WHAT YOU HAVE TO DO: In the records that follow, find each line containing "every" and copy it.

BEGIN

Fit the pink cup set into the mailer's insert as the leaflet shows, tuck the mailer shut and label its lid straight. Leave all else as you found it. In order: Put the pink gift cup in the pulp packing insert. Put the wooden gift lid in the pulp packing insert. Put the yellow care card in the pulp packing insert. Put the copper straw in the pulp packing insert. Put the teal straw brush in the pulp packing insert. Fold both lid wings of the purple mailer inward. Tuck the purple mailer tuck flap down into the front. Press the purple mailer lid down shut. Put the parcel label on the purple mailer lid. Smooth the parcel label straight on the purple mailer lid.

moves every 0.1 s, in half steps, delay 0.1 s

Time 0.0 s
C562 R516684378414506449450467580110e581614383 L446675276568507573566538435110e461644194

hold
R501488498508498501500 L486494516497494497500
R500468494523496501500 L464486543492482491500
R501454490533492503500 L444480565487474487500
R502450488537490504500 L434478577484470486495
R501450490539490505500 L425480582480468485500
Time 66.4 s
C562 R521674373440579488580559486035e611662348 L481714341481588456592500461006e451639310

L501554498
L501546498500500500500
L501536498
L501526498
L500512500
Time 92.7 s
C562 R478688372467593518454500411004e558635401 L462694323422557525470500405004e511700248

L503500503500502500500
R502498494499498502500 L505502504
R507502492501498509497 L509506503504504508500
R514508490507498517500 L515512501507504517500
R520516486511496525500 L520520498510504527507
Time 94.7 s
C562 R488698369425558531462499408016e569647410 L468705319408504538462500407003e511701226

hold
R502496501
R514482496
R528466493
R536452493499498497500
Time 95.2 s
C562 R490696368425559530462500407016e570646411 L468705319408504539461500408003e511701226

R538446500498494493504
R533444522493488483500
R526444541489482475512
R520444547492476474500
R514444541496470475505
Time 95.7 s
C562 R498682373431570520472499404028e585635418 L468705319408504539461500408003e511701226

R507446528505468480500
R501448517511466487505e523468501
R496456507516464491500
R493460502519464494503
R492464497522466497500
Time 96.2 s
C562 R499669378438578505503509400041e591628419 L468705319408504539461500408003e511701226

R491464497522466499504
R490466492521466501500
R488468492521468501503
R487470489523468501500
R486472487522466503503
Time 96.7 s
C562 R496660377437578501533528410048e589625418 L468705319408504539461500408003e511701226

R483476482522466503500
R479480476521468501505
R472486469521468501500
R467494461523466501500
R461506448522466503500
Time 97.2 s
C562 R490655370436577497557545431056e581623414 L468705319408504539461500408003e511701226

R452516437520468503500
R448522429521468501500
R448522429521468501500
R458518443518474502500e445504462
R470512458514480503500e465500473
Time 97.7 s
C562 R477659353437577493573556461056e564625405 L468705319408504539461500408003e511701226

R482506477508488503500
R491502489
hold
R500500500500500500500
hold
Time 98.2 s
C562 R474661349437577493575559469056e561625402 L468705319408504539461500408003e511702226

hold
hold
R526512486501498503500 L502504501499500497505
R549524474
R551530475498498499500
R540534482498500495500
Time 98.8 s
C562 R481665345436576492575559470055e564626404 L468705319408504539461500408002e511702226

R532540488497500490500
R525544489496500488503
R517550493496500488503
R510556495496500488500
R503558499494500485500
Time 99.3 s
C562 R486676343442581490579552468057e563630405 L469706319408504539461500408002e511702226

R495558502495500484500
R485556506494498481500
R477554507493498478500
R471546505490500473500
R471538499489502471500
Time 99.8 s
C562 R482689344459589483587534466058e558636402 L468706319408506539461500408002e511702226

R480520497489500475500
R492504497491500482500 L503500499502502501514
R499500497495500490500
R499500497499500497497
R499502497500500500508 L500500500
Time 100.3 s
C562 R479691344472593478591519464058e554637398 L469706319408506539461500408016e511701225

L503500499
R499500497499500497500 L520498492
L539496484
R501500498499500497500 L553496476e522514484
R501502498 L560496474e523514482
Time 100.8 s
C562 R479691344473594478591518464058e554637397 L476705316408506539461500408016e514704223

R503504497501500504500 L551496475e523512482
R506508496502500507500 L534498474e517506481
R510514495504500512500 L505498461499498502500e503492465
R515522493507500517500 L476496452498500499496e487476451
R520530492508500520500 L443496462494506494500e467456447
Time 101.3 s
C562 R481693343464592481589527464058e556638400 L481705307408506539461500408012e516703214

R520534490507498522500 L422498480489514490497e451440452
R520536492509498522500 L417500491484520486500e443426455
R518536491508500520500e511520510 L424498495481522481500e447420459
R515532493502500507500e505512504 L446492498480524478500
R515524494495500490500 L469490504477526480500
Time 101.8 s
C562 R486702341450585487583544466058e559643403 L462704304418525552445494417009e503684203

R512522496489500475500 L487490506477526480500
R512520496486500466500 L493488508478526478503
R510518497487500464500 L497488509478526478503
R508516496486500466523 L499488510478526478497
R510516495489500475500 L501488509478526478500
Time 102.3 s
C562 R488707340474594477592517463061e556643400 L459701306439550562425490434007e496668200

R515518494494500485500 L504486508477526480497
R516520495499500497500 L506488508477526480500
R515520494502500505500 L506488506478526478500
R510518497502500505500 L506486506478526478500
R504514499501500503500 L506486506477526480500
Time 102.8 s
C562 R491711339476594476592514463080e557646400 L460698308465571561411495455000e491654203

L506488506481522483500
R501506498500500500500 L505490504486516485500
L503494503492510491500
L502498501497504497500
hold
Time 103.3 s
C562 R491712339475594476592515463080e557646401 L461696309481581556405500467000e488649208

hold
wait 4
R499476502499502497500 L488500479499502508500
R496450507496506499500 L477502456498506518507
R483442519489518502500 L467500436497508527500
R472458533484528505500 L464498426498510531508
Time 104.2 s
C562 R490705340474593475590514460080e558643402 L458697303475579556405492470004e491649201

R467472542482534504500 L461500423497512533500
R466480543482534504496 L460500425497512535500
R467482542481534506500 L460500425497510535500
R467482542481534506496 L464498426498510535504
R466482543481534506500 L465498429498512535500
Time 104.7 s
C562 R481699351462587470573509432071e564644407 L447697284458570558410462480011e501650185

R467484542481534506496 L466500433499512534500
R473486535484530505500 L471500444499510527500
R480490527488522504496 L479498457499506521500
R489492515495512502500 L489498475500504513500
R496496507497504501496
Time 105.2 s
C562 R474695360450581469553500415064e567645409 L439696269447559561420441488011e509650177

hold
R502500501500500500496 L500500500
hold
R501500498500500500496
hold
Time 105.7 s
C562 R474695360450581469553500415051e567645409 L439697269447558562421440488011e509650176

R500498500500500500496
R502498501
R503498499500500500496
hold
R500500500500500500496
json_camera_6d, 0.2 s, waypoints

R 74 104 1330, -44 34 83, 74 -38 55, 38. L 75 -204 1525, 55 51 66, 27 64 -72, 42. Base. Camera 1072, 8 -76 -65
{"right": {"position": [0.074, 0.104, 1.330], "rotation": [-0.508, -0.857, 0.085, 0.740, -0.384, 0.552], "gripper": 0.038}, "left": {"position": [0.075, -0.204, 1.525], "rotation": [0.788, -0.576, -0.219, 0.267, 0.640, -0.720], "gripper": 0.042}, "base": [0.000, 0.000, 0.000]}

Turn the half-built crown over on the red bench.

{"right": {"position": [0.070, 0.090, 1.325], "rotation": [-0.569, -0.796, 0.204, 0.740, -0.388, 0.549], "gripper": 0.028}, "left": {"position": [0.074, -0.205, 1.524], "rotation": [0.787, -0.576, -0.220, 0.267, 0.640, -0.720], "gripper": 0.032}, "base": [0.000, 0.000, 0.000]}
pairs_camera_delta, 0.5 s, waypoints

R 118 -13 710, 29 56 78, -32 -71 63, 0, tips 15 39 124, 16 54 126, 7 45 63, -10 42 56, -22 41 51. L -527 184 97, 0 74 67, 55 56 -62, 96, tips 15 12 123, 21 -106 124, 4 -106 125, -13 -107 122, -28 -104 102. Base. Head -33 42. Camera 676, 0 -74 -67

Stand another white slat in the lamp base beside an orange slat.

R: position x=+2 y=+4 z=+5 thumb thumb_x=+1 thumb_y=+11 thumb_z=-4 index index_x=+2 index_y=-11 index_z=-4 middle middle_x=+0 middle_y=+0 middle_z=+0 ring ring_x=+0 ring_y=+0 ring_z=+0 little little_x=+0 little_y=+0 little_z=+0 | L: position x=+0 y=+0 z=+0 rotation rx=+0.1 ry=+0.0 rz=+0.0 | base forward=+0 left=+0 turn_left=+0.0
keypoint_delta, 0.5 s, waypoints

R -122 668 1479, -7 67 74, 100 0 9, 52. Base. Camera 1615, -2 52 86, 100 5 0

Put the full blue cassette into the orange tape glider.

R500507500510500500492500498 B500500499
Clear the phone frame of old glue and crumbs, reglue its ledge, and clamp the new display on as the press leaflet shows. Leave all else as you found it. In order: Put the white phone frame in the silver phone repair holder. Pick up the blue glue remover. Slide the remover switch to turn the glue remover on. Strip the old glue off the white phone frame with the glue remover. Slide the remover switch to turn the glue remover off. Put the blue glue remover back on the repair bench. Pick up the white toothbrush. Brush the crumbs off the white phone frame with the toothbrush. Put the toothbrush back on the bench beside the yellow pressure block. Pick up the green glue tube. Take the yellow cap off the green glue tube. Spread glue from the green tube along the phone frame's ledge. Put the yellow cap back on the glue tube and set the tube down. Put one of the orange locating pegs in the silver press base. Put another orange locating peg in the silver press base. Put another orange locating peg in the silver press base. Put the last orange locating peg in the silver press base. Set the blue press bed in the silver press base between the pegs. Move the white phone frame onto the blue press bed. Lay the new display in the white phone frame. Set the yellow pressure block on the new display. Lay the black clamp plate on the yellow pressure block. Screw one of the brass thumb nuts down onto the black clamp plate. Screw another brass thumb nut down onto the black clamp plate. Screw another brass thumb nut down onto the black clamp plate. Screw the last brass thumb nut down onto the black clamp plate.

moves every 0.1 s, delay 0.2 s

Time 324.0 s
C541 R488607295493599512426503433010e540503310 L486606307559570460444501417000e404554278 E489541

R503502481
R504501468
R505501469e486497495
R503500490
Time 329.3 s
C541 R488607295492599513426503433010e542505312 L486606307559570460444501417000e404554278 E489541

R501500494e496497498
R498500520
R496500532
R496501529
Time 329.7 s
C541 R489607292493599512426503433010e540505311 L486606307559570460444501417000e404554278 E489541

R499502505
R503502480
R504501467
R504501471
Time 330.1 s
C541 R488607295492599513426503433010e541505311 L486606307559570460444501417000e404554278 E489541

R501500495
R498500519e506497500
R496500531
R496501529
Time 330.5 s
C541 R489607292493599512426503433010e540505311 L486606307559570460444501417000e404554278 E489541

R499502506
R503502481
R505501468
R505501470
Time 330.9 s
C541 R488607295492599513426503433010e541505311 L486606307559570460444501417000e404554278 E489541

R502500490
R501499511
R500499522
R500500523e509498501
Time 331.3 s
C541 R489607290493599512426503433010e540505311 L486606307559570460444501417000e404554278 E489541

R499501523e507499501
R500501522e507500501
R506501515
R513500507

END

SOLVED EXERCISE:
moves every 0.1 s, in half steps, delay 0.1 s
moves every 0.1 s, delay 0.2 s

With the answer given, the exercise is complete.